Perhaps one of the biggest adjustments a North American sports viewer must make when watching soccer is the concept of a tie score at the end of regulation not leading to extra time to allow for a tiebreaker. Baseball never ends in a tie unless it’s the commissioner calling an end to a fruitless All-Star game, while basketball follows a similar format of playing consecutive overtime periods until a winner is decided. The National Hockey League technically records a tie in the two team’s playing records when normal time ends with such an outcome, but the league does utilise an extra period and a shootout to determine who won the match in overtime. The NFL plays a single overtime period before officially recording the match as a tie, but the occurrence of such an event is so rare that even some of the better players in the game don't realise such an outcome is possible. The concept of a tie is so anathema in American sports that North America’s Major League Soccer tried to Americanise the beautiful game for the first eight years of its existence (1996 through 2003) by insisting on using overtime play and penalty shootouts in regular season games in an attempt to always allow for a match winner. Thankfully, that aberration amongst others (a backwards counting clock?!?!) went away and the North American league is now aligned with the global norms for determining match results.
Punters who place soccer bets via the 1X2 method know they must take three possible match outcomes into account – a win for team 1, a tie (or draw, depending on where you’re from), or a win for team 2. The bettingexpert.com community has explained how bettors or casual observers can convert the 1X2 odds into a per cent chance of each outcome, but how can the lay statistician create a model that returns the likelihood of match outcomes?
Attempting to do so via linear regression wouldn’t be very fruitful. There would be a good bit of clustering of data points and what would appear to be a whole lot of noise with many possible predictors (x-axis) and only three possible outcomes (y-axis). The answer lies in an advanced regression method called ordered logistic regression The term sounds intimidating, but it is an extremely powerful tool that can be well understood if worked methodically through a few examples.
The Difference Between Linear and Ordered Logistic Regression
Linear regression, a topic with which many people are familiar, provides a very useful comparator to ordered logistic regression. The most striking difference comes in the visualisation of the regression relationship. As the name implies, ordered logistic regression uses a logistic relationship to build the regression equation that translates to an S-curve shape. This means there is a portion of the regression that behaves in a quasi-linear manner like linear regression, but as one works towards the extremes of the predictive data (x-axis) the S-curve will flatten out (the mathematical term is “go asymptotic”) signalling diminishing returns of the dependent variable (y-axis).

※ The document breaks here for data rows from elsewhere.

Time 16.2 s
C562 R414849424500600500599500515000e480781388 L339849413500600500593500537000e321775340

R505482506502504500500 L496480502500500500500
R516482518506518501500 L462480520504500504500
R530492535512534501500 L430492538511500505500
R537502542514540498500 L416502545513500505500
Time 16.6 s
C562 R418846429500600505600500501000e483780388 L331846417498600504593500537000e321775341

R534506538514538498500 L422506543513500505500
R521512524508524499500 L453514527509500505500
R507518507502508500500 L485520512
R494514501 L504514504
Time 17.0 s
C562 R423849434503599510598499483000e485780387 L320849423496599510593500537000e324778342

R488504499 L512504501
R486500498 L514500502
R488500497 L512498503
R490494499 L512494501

The analogy to be made at this point is that if one looks at the score of a soccer match in the 60th minute under two scenarios – a three goal lead versus a five goal lead – the difference in the likelihood of winning the match in the two scenarios is minimal (i.e. the saturated portion of the curve). However, the difference in the likelihood of winning the match under two different scenarios at the same point in time – a one goal lead and a two goal lead – is significant (i.e. the linear portion of the curve). The graph below from Wikipedia provides an example for just such a curve, where a neutral differential (x-axis = 0) indicates a 50% likelihood of either outcome happening. Going further to the left on the axis would indicate a negative goal differential, while going to the right would be a positive goal differential.
Another key difference in the two types of regression models is the need to classify the dependent variable data prior to running an ordered logistic regression. As the name implies, an ordered logistic regression requires the dependent variable data be classified as an order of outcomes – (L)oss, (T)ie, (W)in being one possible order that relies upon the alphabetical order of the words. Such data could also be classified per the points earned by outcome – 0, 1, 3 – as those values are easily expressed in order from lowest to highest.

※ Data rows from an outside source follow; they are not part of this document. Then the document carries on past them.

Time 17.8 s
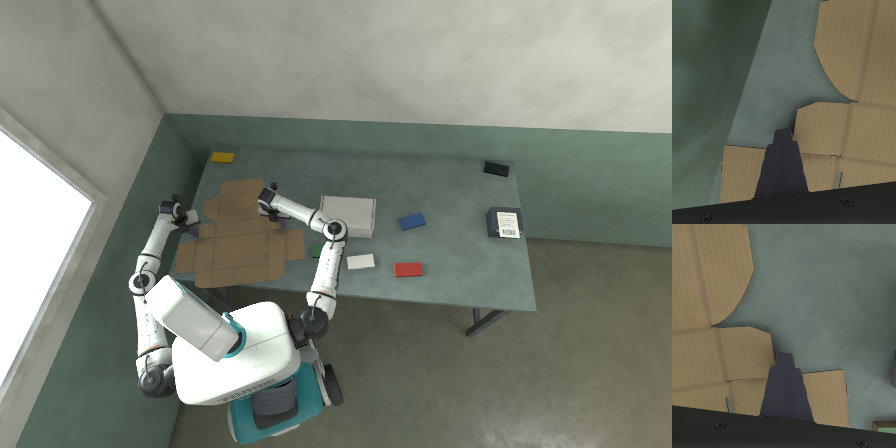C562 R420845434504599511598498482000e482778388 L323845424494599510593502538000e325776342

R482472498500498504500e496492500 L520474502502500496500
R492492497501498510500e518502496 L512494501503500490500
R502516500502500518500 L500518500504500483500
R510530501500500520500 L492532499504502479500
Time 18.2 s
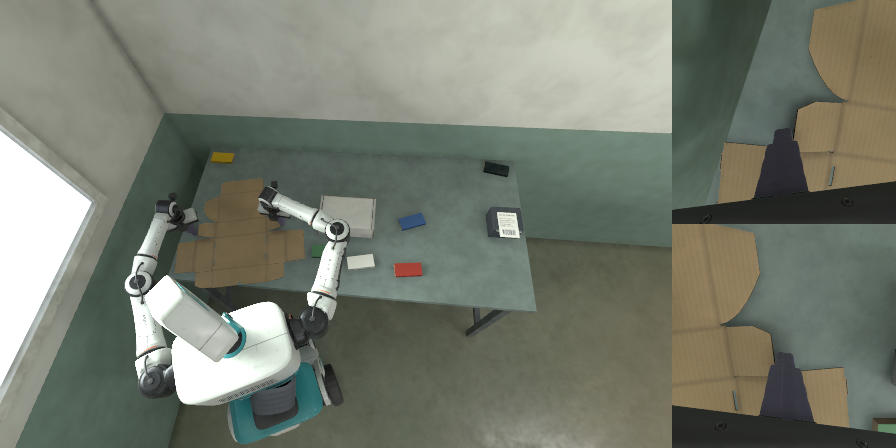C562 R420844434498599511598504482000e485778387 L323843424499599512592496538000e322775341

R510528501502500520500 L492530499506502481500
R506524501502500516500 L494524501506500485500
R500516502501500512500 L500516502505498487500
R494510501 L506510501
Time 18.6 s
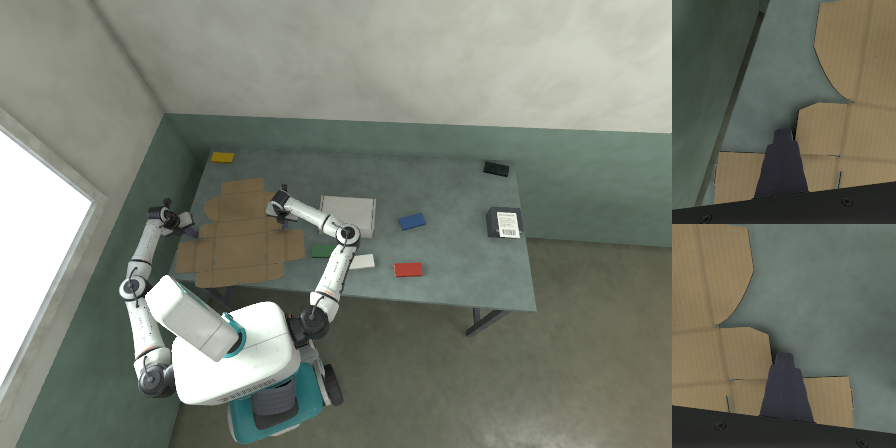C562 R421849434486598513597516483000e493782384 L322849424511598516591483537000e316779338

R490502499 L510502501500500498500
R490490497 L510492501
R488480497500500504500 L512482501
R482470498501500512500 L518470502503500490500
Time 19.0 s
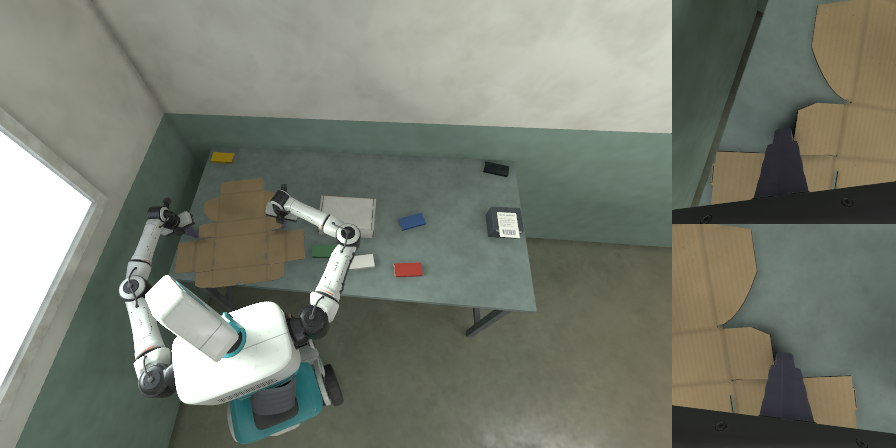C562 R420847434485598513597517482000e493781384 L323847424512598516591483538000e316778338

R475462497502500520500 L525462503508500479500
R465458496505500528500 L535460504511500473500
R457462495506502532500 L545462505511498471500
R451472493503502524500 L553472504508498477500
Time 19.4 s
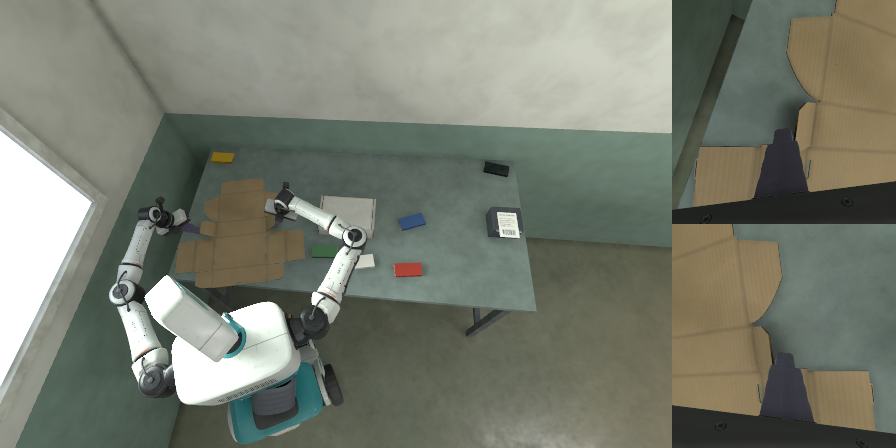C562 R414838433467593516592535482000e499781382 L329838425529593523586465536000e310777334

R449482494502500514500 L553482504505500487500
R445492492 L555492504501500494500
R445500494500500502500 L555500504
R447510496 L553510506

Whatever the data being analysed, an ordered logistic regression will analyse the independent data’s impact on the likelihood of the dependent data showing up in one of the ordered, pre-defined discrete dependent variable values – L, T, W or 0, 1, 3. The use of discrete outcomes (0,1,3) rather than continuous (any value between 0 and 3) is another distinction between linear and ordered logistic regression. Thus, ordered logistic regression lends itself well to analysing the probability of discrete outcomes like the three available in a soccer match.
Uses of Ordered Logistic Regression
Moving from the abstract to the concrete, here are a few examples where ordered logistic regression has been used to analyse soccer.
Transfer Price Index
The Transfer Price Index uses a variety of models to quantify the impact player valuations, in terms of transfer fees and team wage bills, impact expected match and season-long outcomes in the English Premier League. The index has used linear regression to perform and analysis of the long-term impacts squad valuations have on a team's finish position similar to the seminal Soccermetrics analysis.

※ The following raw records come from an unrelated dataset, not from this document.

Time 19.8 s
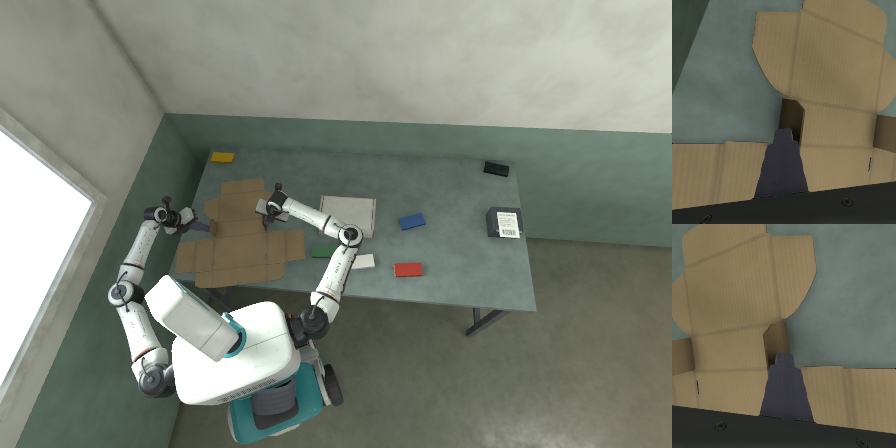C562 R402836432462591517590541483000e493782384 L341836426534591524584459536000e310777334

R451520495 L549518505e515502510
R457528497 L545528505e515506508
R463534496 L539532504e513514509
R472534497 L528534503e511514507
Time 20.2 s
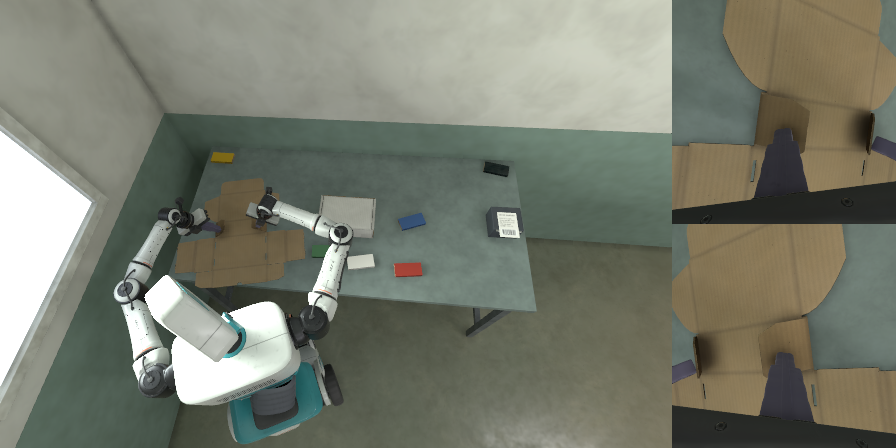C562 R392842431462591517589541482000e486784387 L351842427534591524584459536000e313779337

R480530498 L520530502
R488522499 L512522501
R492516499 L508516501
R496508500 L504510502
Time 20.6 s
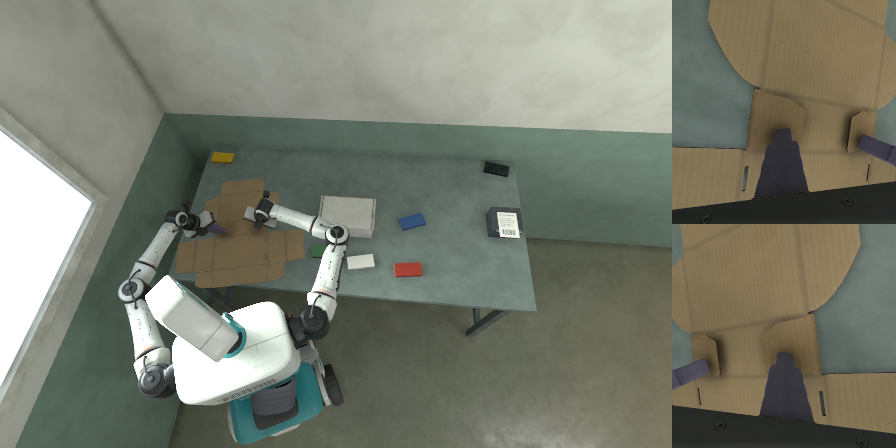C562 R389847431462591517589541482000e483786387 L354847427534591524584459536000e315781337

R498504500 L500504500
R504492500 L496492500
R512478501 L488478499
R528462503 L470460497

The index has also created an ordered logistic model to evaluate the impact squad and starting XI valuations have on individual results This model highlights the difference in near term results, which are far more random and less determined by spending than longer-term results. This model has been used to evaluate manager performance versus financial expectations at the match level as well as create an alternative list of Premier League champions that takes performance versus spending into account.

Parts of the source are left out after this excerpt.